Giving every citizen a unique digital identity
Proving your identity with physical documents can be a hassle when applying for digital services. Now, with the National Digital Identity (NDI) framework, comprehensive identity data is stored digitally and can be used to transact seamlessly online. Given the sensitivity of personal data, consent and authentication are essential elements of the NDI framework
If you were to write down all the things that represent you as an individual, you’d probably end up with a pretty long list—birth certificate, passport, NRIC, driving license, education certificates, income documents, medical records and so on.
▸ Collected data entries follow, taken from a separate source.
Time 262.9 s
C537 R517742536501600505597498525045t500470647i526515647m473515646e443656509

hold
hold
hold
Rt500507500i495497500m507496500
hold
Each of these items is part of your identity, but they’re not all in one place. This introduces friction, say, when you apply for a Housing Development Board apartment or request a bank loan.
Now imagine having a ‘wallet’ containing every aspect of your personal identity that you can carry around with you. Should you require services from the public or private sector, simply show the service provider the relevant compartment of that wallet and you can be on your way to completing a transaction. Such seamless interactions across domains and services will be made possible with the National Digital Identity (NDI) framework.
“The NDI framework will see every resident in Singapore having a unique, cryptographic, non-replicable, non-repudiable form of digital identity,” said Mr Kwok Quek Sin, senior director of the NDI programme at the Government Technology Agency Singapore (GovTech) during the Public Sector Infocomm Seminar held on 14 September 2018.
Permission as a pre-requisite to data sharing
Trust is a key element of NDI, and Mr Kwok emphasised that it works two ways: the government must be able to trust and verify citizens’ personal data, while citizens must be able to trust the government to manage and store their personal data responsibly.
The first half of the equation is fulfilled by referencing credible identity data sources such as MyInfo and the Immigration and Checkpoints Authority’s national registry. These databases contain validated information about citizens and form the basis of building a digital identity.
But just because personal data is available doesn’t mean that it should be accessible to any public or private agency. Controls have thus been put in place under the NDI framework to ensure that citizens have a say in who can view their data and how their data is used. For example, when citizens use a digital service that requires data to be pulled from MyInfo, they will encounter a notification that clearly indicates the type of data being shared with the service provider, and they can decide whether to allow it.
“It is very important to make sure that [any sharing or exchange of identity data] takes place only with the consent of the individual,” said Mr Kwok.
Keeping transactions secure
Another key element of the NDI framework is multi-factor authentication, which helps protect against identity fraud. The first level of authentication takes place when citizens login with their Singpass, where in addition to keying in their password, they will be required to provide a one-time password sent to them via SMS or generated with a OneKey token.
But going beyond one-time passwords, NDI is designed to be able to interface with biometrics as well as third-party authentication protocols, such as those used by banks. By relying on multiple modes to verify identity and allowing the private sector to add their own layers of identity assurance on top of Singpass, the NDI prevents citizens’ identities from being hijacked for nefarious means.
“These complementary authentication factors provide [citizens and businesses with] options, resiliency and step-up authentication so that citizens can carry out more high-value and sensitive transactions online,” said Mr Kwok.
“NDI is not just about giving everyone a digital ID; it is about building a trust ecosystem—to enable the private and public sectors to build digital services on a common, universal trust framework,” he concluded.